Crown Resorts’ former executive chairman John Alexander has told a public inquiry the casino giant suffered a failure of risk management before 19 employees were arrested and jailed for breaking Chinese gambling laws but could not explain what went wrong.
The long-standing Packer family operative told the NSW Independent Liquor and Gaming Authority inquiry on Thursday that important warnings about Crown’s operations in China were not elevated to the group’s board ahead of the arrests in October 2016.
“I can’t explain how it occurred,” Mr Alexander told the probity inquiry. “It’s clearly just a failure for the information to flow upwards. I can’t explain why the information was not passed on.”
Mr Alexander was Crown’s deputy chairman from 2007 to 2017 and then its executive chairman until January this year when he stood down following a series of reports by The Sydney Morning Herald, The Age and 60 Minutes about Crown’s relationships with organised crime-linked “junket” operators and the risks it exposed its staff to in China.
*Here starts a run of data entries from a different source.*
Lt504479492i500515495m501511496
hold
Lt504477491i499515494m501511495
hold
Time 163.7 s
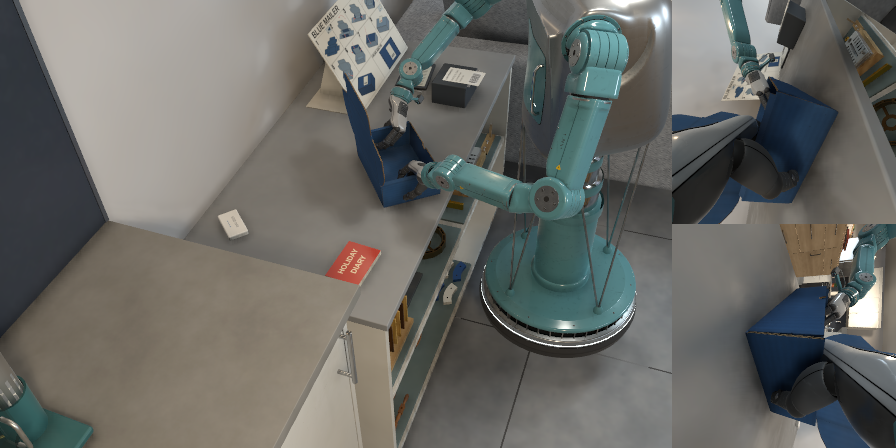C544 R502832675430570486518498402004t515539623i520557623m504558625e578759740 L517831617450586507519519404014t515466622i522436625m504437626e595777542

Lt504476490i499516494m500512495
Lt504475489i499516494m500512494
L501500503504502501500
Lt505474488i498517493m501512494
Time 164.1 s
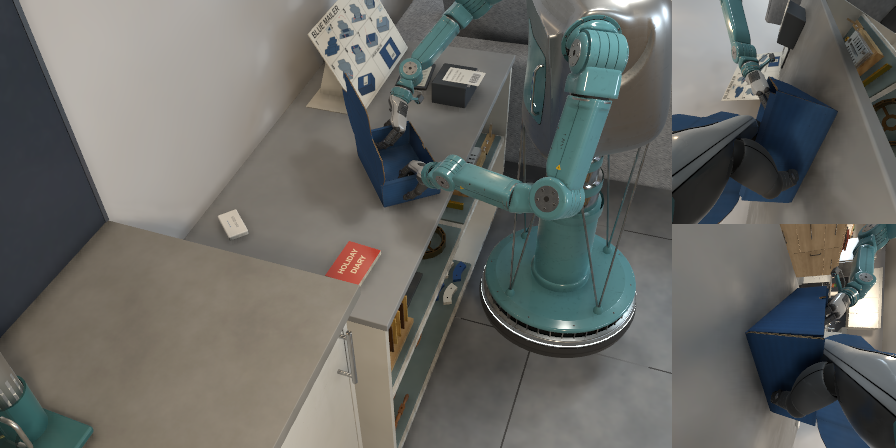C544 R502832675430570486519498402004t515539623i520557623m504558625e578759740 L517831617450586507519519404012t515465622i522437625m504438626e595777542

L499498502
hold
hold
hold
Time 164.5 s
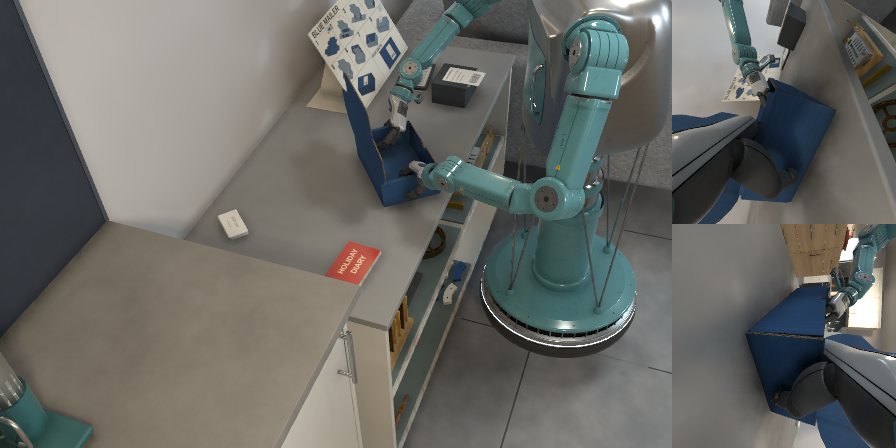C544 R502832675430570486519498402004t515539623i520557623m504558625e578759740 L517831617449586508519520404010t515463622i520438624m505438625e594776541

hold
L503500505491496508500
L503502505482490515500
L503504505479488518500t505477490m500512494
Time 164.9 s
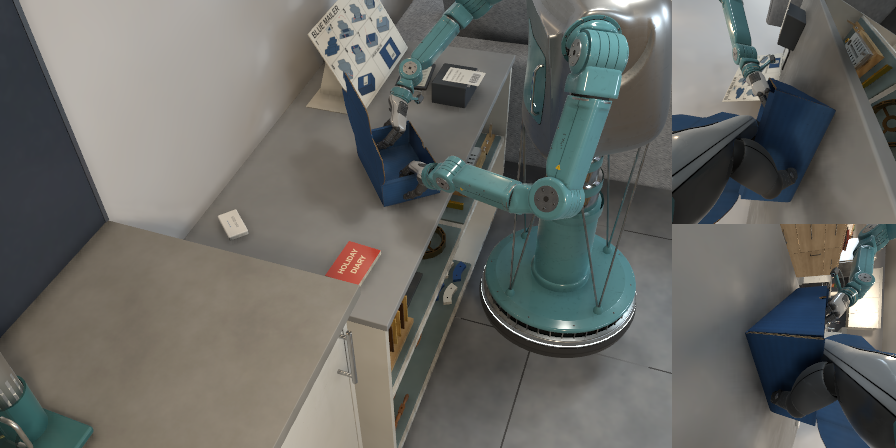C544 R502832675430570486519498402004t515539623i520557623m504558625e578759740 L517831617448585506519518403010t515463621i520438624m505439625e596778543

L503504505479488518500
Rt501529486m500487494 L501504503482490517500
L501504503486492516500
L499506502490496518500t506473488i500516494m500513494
He remains a director of the company.
Giving mostly yes/no answers, Mr Alexander agreed with counsel assisting the inquiry Adam Bell there had been failures in Crown’s risk management process that meant a series of red flags about the dangers to its China staff were ignored.
They included that the Chinese government announced a crackdown on foreign casinos luring its citizens abroad in early 2015; a Crown executive telling the head of Crown’s international VIP business in an email that staff in China were “living in constant fear” of being arrested; and that Chinese police detained and questioned a Crown staff member in Wuhan on suspicion of illegally arranging overseas gambling tours.
Mr Bell asked Mr Alexander whether the fact Michael Johnston, a Crown director and representative of major shareholder James Packer, knew a Crown staff member had been questioned but did not share that with the rest of the board “suggests a corporate governance problem”.
“Yes,” Mr Alexander replied.
The inquiry, which was sparked by last year’s media reports, is considering whether Crown should be able to keep the licence for its new casino at Sydney’s Barangaroo, which is due to open in December.